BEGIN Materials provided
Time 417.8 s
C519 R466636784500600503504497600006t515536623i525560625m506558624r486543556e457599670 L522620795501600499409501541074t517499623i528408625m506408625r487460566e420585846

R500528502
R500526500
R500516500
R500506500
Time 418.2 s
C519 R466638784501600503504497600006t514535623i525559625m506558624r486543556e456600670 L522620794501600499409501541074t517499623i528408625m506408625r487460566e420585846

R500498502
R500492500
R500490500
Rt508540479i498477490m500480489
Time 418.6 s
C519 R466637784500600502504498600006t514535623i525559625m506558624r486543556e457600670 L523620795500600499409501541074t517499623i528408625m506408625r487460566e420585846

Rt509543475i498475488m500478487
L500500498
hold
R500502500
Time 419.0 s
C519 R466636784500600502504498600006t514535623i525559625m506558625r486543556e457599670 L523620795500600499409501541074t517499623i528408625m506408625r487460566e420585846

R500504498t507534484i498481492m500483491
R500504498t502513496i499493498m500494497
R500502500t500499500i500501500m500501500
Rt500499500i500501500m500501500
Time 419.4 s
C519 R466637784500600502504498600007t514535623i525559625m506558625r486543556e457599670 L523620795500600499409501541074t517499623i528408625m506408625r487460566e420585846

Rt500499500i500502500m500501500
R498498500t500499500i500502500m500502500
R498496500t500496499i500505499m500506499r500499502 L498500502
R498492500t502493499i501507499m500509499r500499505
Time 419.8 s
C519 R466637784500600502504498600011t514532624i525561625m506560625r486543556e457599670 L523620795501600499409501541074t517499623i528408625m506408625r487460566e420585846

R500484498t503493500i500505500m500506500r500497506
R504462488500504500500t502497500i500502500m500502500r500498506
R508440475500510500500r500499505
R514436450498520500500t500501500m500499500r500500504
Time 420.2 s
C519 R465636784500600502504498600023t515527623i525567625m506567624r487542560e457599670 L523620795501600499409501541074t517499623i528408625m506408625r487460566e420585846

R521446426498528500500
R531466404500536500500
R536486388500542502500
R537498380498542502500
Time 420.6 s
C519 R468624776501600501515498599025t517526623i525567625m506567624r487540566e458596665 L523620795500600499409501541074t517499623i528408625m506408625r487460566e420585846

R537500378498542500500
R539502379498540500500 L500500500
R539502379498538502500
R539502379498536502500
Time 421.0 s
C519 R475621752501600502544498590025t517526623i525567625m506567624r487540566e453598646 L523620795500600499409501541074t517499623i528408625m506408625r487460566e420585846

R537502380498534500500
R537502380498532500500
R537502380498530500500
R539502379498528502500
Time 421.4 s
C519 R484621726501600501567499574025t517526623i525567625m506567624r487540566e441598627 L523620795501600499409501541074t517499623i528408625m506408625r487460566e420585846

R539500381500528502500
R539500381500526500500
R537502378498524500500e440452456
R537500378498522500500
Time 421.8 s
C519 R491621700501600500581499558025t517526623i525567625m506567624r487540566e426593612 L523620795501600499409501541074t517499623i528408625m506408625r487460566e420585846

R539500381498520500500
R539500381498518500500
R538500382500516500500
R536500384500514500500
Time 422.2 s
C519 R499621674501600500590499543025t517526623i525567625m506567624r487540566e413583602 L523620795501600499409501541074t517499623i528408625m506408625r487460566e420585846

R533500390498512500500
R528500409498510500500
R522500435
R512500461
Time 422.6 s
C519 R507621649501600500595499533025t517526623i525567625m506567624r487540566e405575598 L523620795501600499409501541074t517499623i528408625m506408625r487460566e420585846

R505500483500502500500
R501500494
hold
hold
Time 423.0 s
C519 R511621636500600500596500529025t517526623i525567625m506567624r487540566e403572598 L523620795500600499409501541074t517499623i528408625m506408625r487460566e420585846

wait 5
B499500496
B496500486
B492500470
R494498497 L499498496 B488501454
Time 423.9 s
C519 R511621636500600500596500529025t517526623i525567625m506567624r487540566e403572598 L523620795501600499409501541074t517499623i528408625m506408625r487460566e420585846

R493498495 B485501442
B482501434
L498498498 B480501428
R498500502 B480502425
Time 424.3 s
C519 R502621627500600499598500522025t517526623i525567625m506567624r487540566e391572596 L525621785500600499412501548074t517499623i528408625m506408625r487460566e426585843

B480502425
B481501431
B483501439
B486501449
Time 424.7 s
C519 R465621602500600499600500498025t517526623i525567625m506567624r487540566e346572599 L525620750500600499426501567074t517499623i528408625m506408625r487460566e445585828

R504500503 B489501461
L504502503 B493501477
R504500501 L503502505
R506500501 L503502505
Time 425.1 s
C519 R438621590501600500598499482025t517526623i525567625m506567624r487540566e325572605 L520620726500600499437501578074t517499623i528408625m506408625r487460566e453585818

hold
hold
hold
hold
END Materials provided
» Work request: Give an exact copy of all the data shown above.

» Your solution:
Time 417.8 s
C519 R466636784500600503504497600006t515536623i525560625m506558624r486543556e457599670 L522620795501600499409501541074t517499623i528408625m506408625r487460566e420585846

R500528502
R500526500
R500516500
R500506500
Time 418.2 s
C519 R466638784501600503504497600006t514535623i525559625m506558624r486543556e456600670 L522620794501600499409501541074t517499623i528408625m506408625r487460566e420585846

R500498502
R500492500
R500490500
Rt508540479i498477490m500480489
Time 418.6 s
C519 R466637784500600502504498600006t514535623i525559625m506558624r486543556e457600670 L523620795500600499409501541074t517499623i528408625m506408625r487460566e420585846

Rt509543475i498475488m500478487
L500500498
hold
R500502500
Time 419.0 s
C519 R466636784500600502504498600006t514535623i525559625m506558625r486543556e457599670 L523620795500600499409501541074t517499623i528408625m506408625r487460566e420585846

R500504498t507534484i498481492m500483491
R500504498t502513496i499493498m500494497
R500502500t500499500i500501500m500501500
Rt500499500i500501500m500501500
Time 419.4 s
C519 R466637784500600502504498600007t514535623i525559625m506558625r486543556e457599670 L523620795500600499409501541074t517499623i528408625m506408625r487460566e420585846

Rt500499500i500502500m500501500
R498498500t500499500i500502500m500502500
R498496500t500496499i500505499m500506499r500499502 L498500502
R498492500t502493499i501507499m500509499r500499505
Time 419.8 s
C519 R466637784500600502504498600011t514532624i525561625m506560625r486543556e457599670 L523620795501600499409501541074t517499623i528408625m506408625r487460566e420585846

R500484498t503493500i500505500m500506500r500497506
R504462488500504500500t502497500i500502500m500502500r500498506
R508440475500510500500r500499505
R514436450498520500500t500501500m500499500r500500504
Time 420.2 s
C519 R465636784500600502504498600023t515527623i525567625m506567624r487542560e457599670 L523620795501600499409501541074t517499623i528408625m506408625r487460566e420585846

R521446426498528500500
R531466404500536500500
R536486388500542502500
R537498380498542502500
Time 420.6 s
C519 R468624776501600501515498599025t517526623i525567625m506567624r487540566e458596665 L523620795500600499409501541074t517499623i528408625m506408625r487460566e420585846

R537500378498542500500
R539502379498540500500 L500500500
R539502379498538502500
R539502379498536502500
Time 421.0 s
C519 R475621752501600502544498590025t517526623i525567625m506567624r487540566e453598646 L523620795500600499409501541074t517499623i528408625m506408625r487460566e420585846

R537502380498534500500
R537502380498532500500
R537502380498530500500
R539502379498528502500
Time 421.4 s
C519 R484621726501600501567499574025t517526623i525567625m506567624r487540566e441598627 L523620795501600499409501541074t517499623i528408625m506408625r487460566e420585846

R539500381500528502500
R539500381500526500500
R537502378498524500500e440452456
R537500378498522500500
Time 421.8 s
C519 R491621700501600500581499558025t517526623i525567625m506567624r487540566e426593612 L523620795501600499409501541074t517499623i528408625m506408625r487460566e420585846

R539500381498520500500
R539500381498518500500
R538500382500516500500
R536500384500514500500
Time 422.2 s
C519 R499621674501600500590499543025t517526623i525567625m506567624r487540566e413583602 L523620795501600499409501541074t517499623i528408625m506408625r487460566e420585846

R533500390498512500500
R528500409498510500500
R522500435
R512500461
Time 422.6 s
C519 R507621649501600500595499533025t517526623i525567625m506567624r487540566e405575598 L523620795501600499409501541074t517499623i528408625m506408625r487460566e420585846

R505500483500502500500
R501500494
hold
hold
Time 423.0 s
C519 R511621636500600500596500529025t517526623i525567625m506567624r487540566e403572598 L523620795500600499409501541074t517499623i528408625m506408625r487460566e420585846

wait 5
B499500496
B496500486
B492500470
R494498497 L499498496 B488501454
Time 423.9 s
C519 R511621636500600500596500529025t517526623i525567625m506567624r487540566e403572598 L523620795501600499409501541074t517499623i528408625m506408625r487460566e420585846

R493498495 B485501442
B482501434
L498498498 B480501428
R498500502 B480502425
Time 424.3 s
C519 R502621627500600499598500522025t517526623i525567625m506567624r487540566e391572596 L525621785500600499412501548074t517499623i528408625m506408625r487460566e426585843

B480502425
B481501431
B483501439
B486501449
Time 424.7 s
C519 R465621602500600499600500498025t517526623i525567625m506567624r487540566e346572599 L525620750500600499426501567074t517499623i528408625m506408625r487460566e445585828

R504500503 B489501461
L504502503 B493501477
R504500501 L503502505
R506500501 L503502505
Time 425.1 s
C519 R438621590501600500598499482025t517526623i525567625m506567624r487540566e325572605 L520620726500600499437501578074t517499623i528408625m506408625r487460566e453585818

hold
hold
hold
hold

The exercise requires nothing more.